O Brain Gym promete deixar nossas mentes mais fortes e flexíveis: o truque é achar o prazer

por Bruno Torturra Nogueira em

 

 

Você senta ao computador e jura a si mesmo que vai manter o foco. Já desligou o celular, a internet, a TV e pediu aos convivas que o deixem em paz. Grato a si mesmo pelo que está prestes a fazer, coloca um headfone e aperta start.

“Gah... Dah... Gah... Dah... Dah... Dah... Gah... Gah...”

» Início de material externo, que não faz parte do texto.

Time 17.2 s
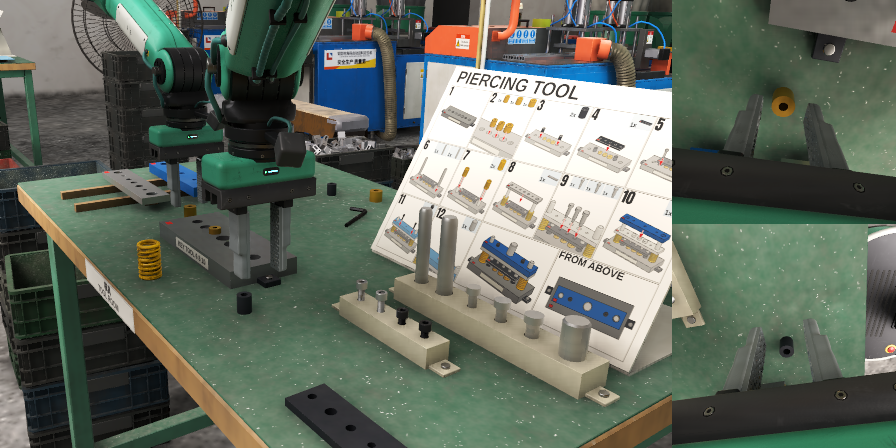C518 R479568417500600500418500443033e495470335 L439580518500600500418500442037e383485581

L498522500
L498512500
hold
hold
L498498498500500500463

E assim vão 15 min de uma hora cheia, “gahs” e “dahs” alternando-se em sequências e velocidades diferentes. Seu trabalho é clicar no “gah” quando ouve um “gah” e clicar no “dah” quando a mesma voz masculina lhe entoa um “dah”. “Bah!”, diz o já entediado leitor. Se lhe soa um tanto chato, ou deveras besta, saiba que se trata do segundo exercício de uma série que promete lapidar uma das pedras filosofais da neurociência: aprimorar a performance cerebral e impedir a queda das funções cognitivas que o tempo impõe a nossos preciosos miolos.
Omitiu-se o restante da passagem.